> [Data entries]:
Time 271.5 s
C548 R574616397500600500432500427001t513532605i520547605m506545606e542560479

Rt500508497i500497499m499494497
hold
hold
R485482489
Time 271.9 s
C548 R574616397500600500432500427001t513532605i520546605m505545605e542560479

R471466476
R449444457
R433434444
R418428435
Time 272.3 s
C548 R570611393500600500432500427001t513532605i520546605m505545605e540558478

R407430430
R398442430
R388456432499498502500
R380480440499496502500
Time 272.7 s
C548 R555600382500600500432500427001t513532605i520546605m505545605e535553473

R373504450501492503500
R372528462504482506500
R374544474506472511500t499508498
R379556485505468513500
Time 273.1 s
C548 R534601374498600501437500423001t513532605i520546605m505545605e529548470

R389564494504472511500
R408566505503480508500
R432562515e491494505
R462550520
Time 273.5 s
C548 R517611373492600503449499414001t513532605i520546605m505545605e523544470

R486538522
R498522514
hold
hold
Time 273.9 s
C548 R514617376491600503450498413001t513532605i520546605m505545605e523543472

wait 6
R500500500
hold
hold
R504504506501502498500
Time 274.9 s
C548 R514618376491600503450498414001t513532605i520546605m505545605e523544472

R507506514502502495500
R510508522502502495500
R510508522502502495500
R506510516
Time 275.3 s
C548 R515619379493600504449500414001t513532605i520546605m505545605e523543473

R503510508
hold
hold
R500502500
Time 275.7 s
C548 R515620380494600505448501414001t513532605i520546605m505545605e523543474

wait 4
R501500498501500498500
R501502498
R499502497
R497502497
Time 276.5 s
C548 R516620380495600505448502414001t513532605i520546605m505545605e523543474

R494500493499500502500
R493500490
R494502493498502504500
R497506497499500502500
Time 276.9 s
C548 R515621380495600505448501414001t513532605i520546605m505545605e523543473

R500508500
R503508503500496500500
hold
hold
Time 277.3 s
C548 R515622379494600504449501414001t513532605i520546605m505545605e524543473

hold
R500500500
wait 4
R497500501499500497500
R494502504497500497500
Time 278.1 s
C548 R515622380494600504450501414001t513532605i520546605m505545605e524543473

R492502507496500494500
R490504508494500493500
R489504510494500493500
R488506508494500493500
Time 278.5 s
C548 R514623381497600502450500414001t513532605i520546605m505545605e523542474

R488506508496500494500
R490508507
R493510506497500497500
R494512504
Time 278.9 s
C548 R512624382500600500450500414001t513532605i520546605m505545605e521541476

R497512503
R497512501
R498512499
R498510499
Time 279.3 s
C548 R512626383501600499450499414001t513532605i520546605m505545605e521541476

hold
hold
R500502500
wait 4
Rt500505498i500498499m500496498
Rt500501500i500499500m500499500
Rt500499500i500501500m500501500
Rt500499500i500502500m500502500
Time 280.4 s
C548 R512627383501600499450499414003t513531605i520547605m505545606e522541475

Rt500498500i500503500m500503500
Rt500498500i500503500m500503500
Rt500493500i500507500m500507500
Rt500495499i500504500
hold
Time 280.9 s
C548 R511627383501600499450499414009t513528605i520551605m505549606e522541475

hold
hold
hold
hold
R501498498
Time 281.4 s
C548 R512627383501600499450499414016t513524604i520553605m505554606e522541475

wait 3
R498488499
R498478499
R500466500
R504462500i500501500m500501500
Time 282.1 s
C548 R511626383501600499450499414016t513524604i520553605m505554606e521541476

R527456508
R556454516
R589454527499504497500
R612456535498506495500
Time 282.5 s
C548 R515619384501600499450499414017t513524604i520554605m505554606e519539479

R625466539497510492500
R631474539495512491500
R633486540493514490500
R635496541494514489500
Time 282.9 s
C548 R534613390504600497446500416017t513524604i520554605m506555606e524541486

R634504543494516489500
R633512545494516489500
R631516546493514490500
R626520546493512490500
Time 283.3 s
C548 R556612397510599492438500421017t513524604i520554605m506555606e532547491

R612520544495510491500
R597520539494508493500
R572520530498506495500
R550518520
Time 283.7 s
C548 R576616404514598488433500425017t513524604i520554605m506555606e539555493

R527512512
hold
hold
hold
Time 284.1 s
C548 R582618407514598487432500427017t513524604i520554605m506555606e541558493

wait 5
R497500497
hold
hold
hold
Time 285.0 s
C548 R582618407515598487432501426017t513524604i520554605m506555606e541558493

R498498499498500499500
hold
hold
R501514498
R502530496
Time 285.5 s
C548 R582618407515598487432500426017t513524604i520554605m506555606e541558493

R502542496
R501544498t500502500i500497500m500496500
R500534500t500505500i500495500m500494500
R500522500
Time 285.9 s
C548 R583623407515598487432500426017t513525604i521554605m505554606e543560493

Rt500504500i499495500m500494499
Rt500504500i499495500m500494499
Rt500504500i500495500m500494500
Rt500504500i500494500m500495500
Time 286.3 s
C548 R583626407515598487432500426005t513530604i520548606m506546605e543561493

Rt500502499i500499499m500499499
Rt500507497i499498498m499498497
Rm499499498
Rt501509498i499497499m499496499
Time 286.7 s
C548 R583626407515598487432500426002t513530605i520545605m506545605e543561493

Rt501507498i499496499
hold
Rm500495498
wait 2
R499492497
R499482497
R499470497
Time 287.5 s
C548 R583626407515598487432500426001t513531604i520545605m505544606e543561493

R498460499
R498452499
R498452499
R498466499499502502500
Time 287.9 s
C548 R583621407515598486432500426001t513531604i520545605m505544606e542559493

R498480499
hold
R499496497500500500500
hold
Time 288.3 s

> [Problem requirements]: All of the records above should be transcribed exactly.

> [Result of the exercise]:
Time 271.5 s
C548 R574616397500600500432500427001t513532605i520547605m506545606e542560479

Rt500508497i500497499m499494497
hold
hold
R485482489
Time 271.9 s
C548 R574616397500600500432500427001t513532605i520546605m505545605e542560479

R471466476
R449444457
R433434444
R418428435
Time 272.3 s
C548 R570611393500600500432500427001t513532605i520546605m505545605e540558478

R407430430
R398442430
R388456432499498502500
R380480440499496502500
Time 272.7 s
C548 R555600382500600500432500427001t513532605i520546605m505545605e535553473

R373504450501492503500
R372528462504482506500
R374544474506472511500t499508498
R379556485505468513500
Time 273.1 s
C548 R534601374498600501437500423001t513532605i520546605m505545605e529548470

R389564494504472511500
R408566505503480508500
R432562515e491494505
R462550520
Time 273.5 s
C548 R517611373492600503449499414001t513532605i520546605m505545605e523544470

R486538522
R498522514
hold
hold
Time 273.9 s
C548 R514617376491600503450498413001t513532605i520546605m505545605e523543472

wait 6
R500500500
hold
hold
R504504506501502498500
Time 274.9 s
C548 R514618376491600503450498414001t513532605i520546605m505545605e523544472

R507506514502502495500
R510508522502502495500
R510508522502502495500
R506510516
Time 275.3 s
C548 R515619379493600504449500414001t513532605i520546605m505545605e523543473

R503510508
hold
hold
R500502500
Time 275.7 s
C548 R515620380494600505448501414001t513532605i520546605m505545605e523543474

wait 4
R501500498501500498500
R501502498
R499502497
R497502497
Time 276.5 s
C548 R516620380495600505448502414001t513532605i520546605m505545605e523543474

R494500493499500502500
R493500490
R494502493498502504500
R497506497499500502500
Time 276.9 s
C548 R515621380495600505448501414001t513532605i520546605m505545605e523543473

R500508500
R503508503500496500500
hold
hold
Time 277.3 s
C548 R515622379494600504449501414001t513532605i520546605m505545605e524543473

hold
R500500500
wait 4
R497500501499500497500
R494502504497500497500
Time 278.1 s
C548 R515622380494600504450501414001t513532605i520546605m505545605e524543473

R492502507496500494500
R490504508494500493500
R489504510494500493500
R488506508494500493500
Time 278.5 s
C548 R514623381497600502450500414001t513532605i520546605m505545605e523542474

R488506508496500494500
R490508507
R493510506497500497500
R494512504
Time 278.9 s
C548 R512624382500600500450500414001t513532605i520546605m505545605e521541476

R497512503
R497512501
R498512499
R498510499
Time 279.3 s
C548 R512626383501600499450499414001t513532605i520546605m505545605e521541476

hold
hold
R500502500
wait 4
Rt500505498i500498499m500496498
Rt500501500i500499500m500499500
Rt500499500i500501500m500501500
Rt500499500i500502500m500502500
Time 280.4 s
C548 R512627383501600499450499414003t513531605i520547605m505545606e522541475

Rt500498500i500503500m500503500
Rt500498500i500503500m500503500
Rt500493500i500507500m500507500
Rt500495499i500504500
hold
Time 280.9 s
C548 R511627383501600499450499414009t513528605i520551605m505549606e522541475

hold
hold
hold
hold
R501498498
Time 281.4 s
C548 R512627383501600499450499414016t513524604i520553605m505554606e522541475

wait 3
R498488499
R498478499
R500466500
R504462500i500501500m500501500
Time 282.1 s
C548 R511626383501600499450499414016t513524604i520553605m505554606e521541476

R527456508
R556454516
R589454527499504497500
R612456535498506495500
Time 282.5 s
C548 R515619384501600499450499414017t513524604i520554605m505554606e519539479

R625466539497510492500
R631474539495512491500
R633486540493514490500
R635496541494514489500
Time 282.9 s
C548 R534613390504600497446500416017t513524604i520554605m506555606e524541486

R634504543494516489500
R633512545494516489500
R631516546493514490500
R626520546493512490500
Time 283.3 s
C548 R556612397510599492438500421017t513524604i520554605m506555606e532547491

R612520544495510491500
R597520539494508493500
R572520530498506495500
R550518520
Time 283.7 s
C548 R576616404514598488433500425017t513524604i520554605m506555606e539555493

R527512512
hold
hold
hold
Time 284.1 s
C548 R582618407514598487432500427017t513524604i520554605m506555606e541558493

wait 5
R497500497
hold
hold
hold
Time 285.0 s
C548 R582618407515598487432501426017t513524604i520554605m506555606e541558493

R498498499498500499500
hold
hold
R501514498
R502530496
Time 285.5 s
C548 R582618407515598487432500426017t513524604i520554605m506555606e541558493

R502542496
R501544498t500502500i500497500m500496500
R500534500t500505500i500495500m500494500
R500522500
Time 285.9 s
C548 R583623407515598487432500426017t513525604i521554605m505554606e543560493

Rt500504500i499495500m500494499
Rt500504500i499495500m500494499
Rt500504500i500495500m500494500
Rt500504500i500494500m500495500
Time 286.3 s
C548 R583626407515598487432500426005t513530604i520548606m506546605e543561493

Rt500502499i500499499m500499499
Rt500507497i499498498m499498497
Rm499499498
Rt501509498i499497499m499496499
Time 286.7 s
C548 R583626407515598487432500426002t513530605i520545605m506545605e543561493

Rt501507498i499496499
hold
Rm500495498
wait 2
R499492497
R499482497
R499470497
Time 287.5 s
C548 R583626407515598487432500426001t513531604i520545605m505544606e543561493

R498460499
R498452499
R498452499
R498466499499502502500
Time 287.9 s
C548 R583621407515598486432500426001t513531604i520545605m505544606e542559493

R498480499
hold
R499496497500500500500
hold
Time 288.3 s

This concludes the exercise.